-
Notifications
You must be signed in to change notification settings - Fork 176
Description
Hardware Used
Trainium
Training/Inference
Training
Instance type
trn1.32xlarge
Release Artifacts
NeuronX Compiler version 2.19.8089.0+8ab9f450
Python version 3.10.12
HWM version 2.19.0.8089+8ab9f450
NumPy version 1.26.4
Running on AMI ami-0034e664023874efb
Model Type
Custom model (OpenAI's VPT model with minor changes)
Description
I'm trying to get OpenAI's VPT model to run with dummy data on a trainium machine. I'm getting compilation error which I couldn't resolve on my own. Please see the attached log for the exact error. I have tried to run it on CPU, it seems to be working. I have tried to run based on the PyTorch NeuronX single-worker training/evaluation quick-start, but it's possible I have missed something.
Steps to Reproduce
- Setup a trainium instance (trn1.32xlarge) in AWS EC2. I have used an ubuntu machine with Deep Learning AMI Neuron (Ubuntu 22.04) 20250718.

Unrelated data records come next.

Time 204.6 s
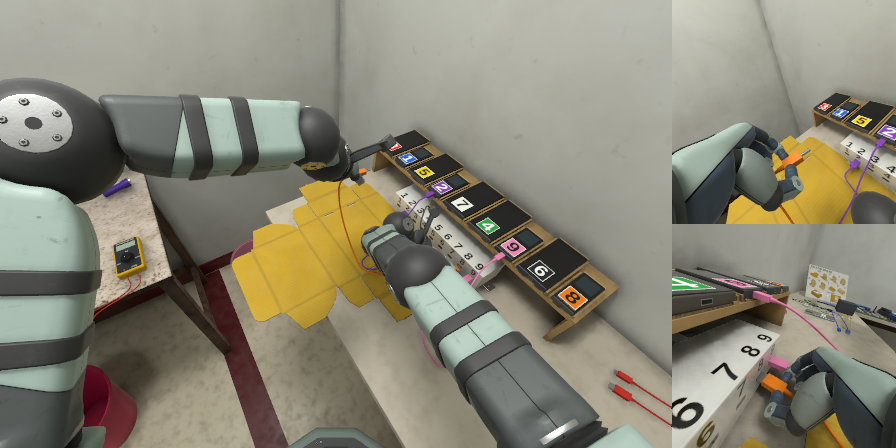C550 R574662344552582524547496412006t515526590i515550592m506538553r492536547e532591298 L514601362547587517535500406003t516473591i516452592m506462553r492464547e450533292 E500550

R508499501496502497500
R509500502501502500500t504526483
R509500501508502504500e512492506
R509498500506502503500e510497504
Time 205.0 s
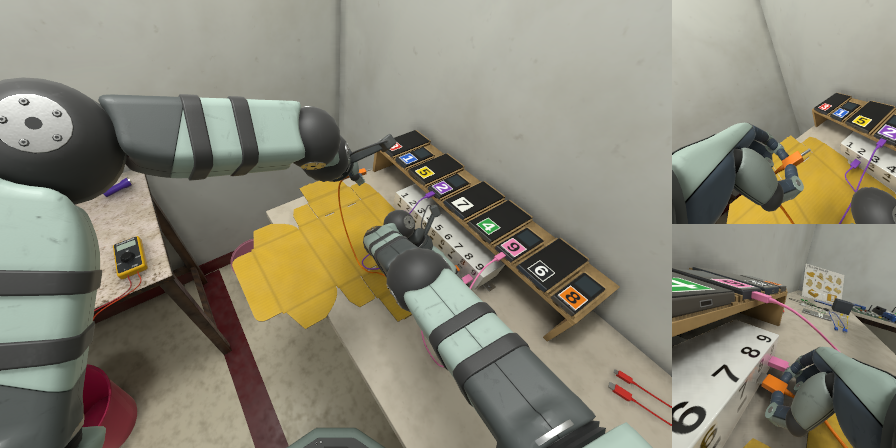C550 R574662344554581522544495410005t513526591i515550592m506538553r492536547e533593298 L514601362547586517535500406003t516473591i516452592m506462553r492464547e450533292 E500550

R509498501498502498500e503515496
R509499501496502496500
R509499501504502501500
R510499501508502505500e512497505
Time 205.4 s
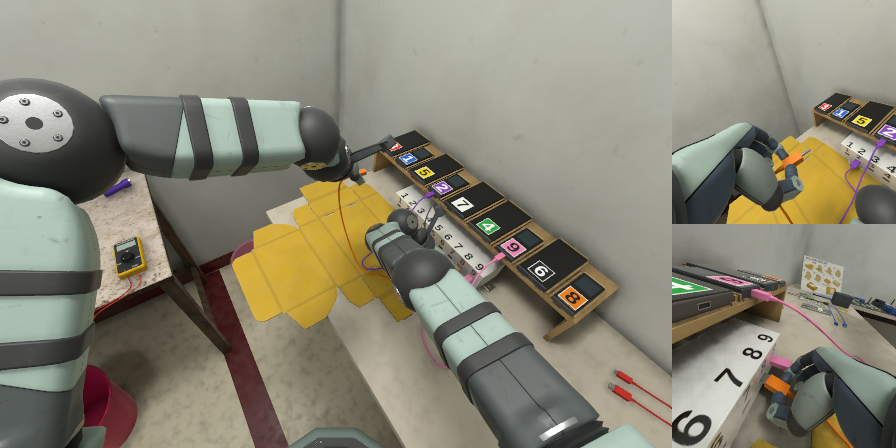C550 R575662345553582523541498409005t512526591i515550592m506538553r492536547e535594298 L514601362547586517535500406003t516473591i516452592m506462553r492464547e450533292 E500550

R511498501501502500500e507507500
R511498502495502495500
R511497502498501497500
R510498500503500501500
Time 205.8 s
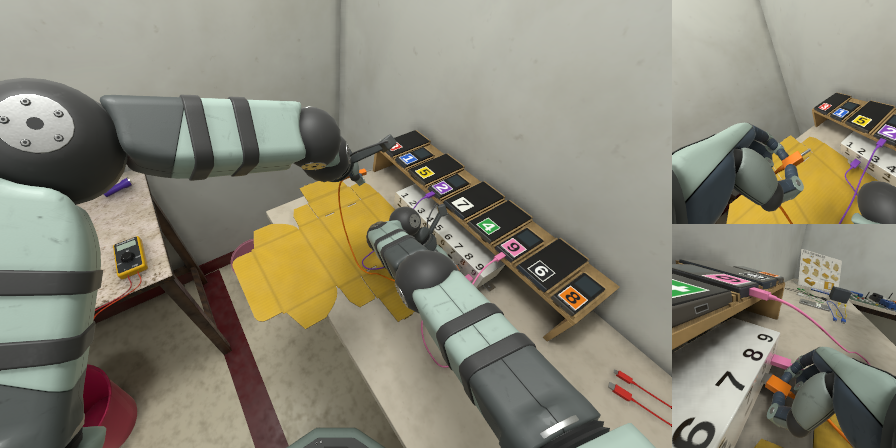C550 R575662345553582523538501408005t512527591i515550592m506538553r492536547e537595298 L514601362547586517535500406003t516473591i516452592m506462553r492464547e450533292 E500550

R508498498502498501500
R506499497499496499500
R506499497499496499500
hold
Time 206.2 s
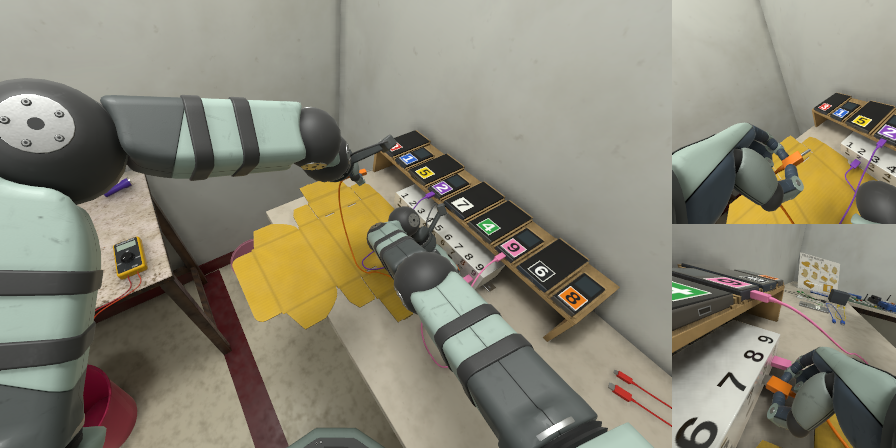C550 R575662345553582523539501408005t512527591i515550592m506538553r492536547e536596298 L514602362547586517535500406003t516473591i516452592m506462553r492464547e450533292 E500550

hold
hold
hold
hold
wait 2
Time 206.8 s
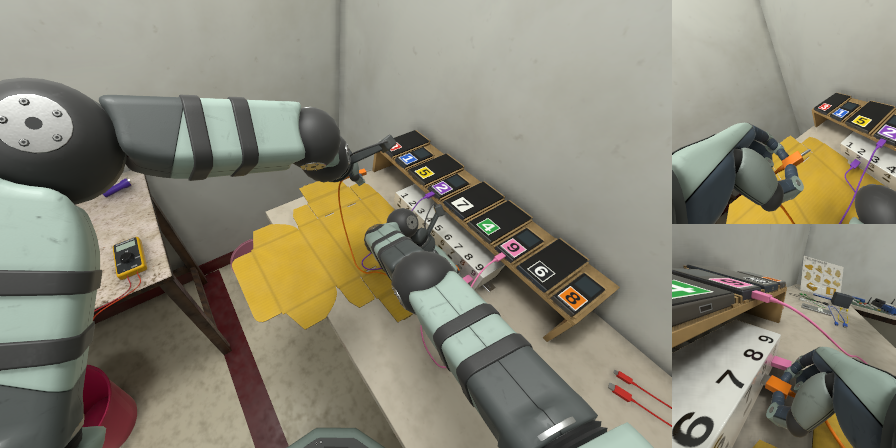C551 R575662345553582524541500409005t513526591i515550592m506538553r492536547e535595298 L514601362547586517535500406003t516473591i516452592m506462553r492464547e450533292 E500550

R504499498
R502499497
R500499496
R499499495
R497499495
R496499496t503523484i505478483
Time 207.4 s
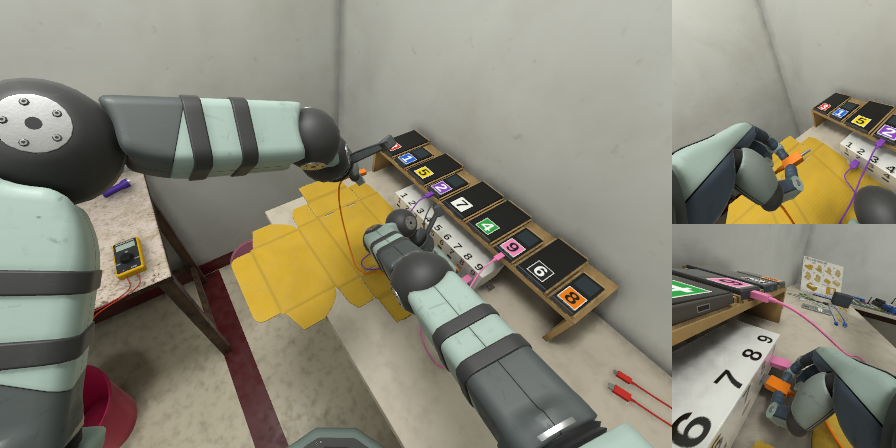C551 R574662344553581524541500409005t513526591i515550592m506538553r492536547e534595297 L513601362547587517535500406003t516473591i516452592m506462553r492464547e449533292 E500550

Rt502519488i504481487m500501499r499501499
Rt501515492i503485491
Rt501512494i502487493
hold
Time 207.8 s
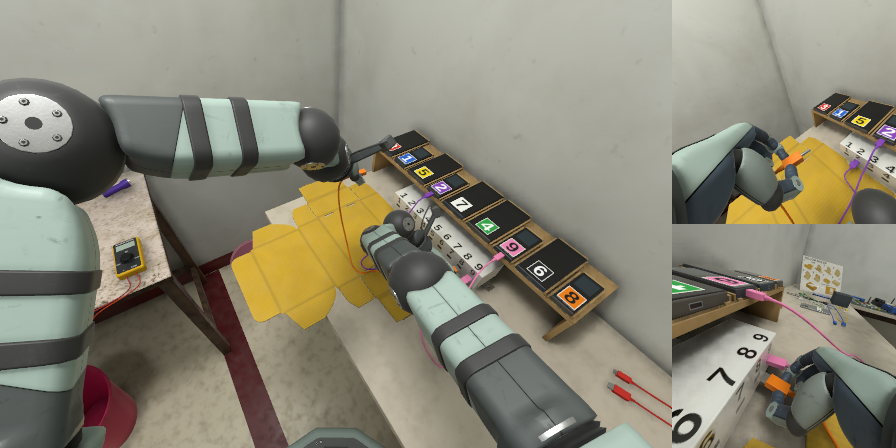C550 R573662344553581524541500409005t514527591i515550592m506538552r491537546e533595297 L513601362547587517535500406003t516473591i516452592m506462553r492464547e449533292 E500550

- Clone this repository, it contains the few changes I tried to make: https://github.com/tlovas/VPT-XLA-Experiment/tree/tlovas/XLA-test
- Use the 'source /opt/aws_neuronx_venv_pytorch_2_7/bin/activate', and install the missing packages.
- Run the test file I create: test_policy.py.
- The model compilation should fail at this point.
Attach logs if any
2025-09-03 12:21:32.000893: 8538 ERROR ||NEURON_CC_WRAPPER||: Failed compilation with ['neuronx-cc', 'compile', '--framework=XLA', '/tmp/ubuntu/neuroncc_compile_workdir/a58081d2-90b6-4e74-9030-77537d6195b8/model.MODULE_93028970144824437+e30acd3a.hlo_module.pb', '--output', '/tmp/ubuntu/neuroncc_compile_workdir/a58081d2-90b6-4e74-9030-77537d6195b8/model.MODULE_93028970144824437+e30acd3a.neff', '--target=trn1', '--verbose=35']: 2025-09-03T12:21:32Z [TEN404] (_batch-norm-training.1122) Internal tensorizer error: FlattenMacroLoop:Pelican exception: Value is finalized before all edges are gone at /local/p4clients/pkgbuild-const/workspace/src/KaenaCompiler/neuronxcc/pelican/include/pelican/IR/Value.h:LINE: _users.empty() - Please open a support ticket at https://github.com/aws-neuron/aws-neuron-sdk/issues/new. You may also be able to obtain more information using the 'XLA_IR_DEBUG' and 'XLA_HLO_DEBUG' environment variables.
2025-09-03 12:21:32.000893: 8538 ERROR ||NEURON_CC_WRAPPER||: Compilation failed for /tmp/ubuntu/neuroncc_compile_workdir/a58081d2-90b6-4e74-9030-77537d6195b8/model.MODULE_93028970144824437+e30acd3a.hlo_module.pb after 0 retries.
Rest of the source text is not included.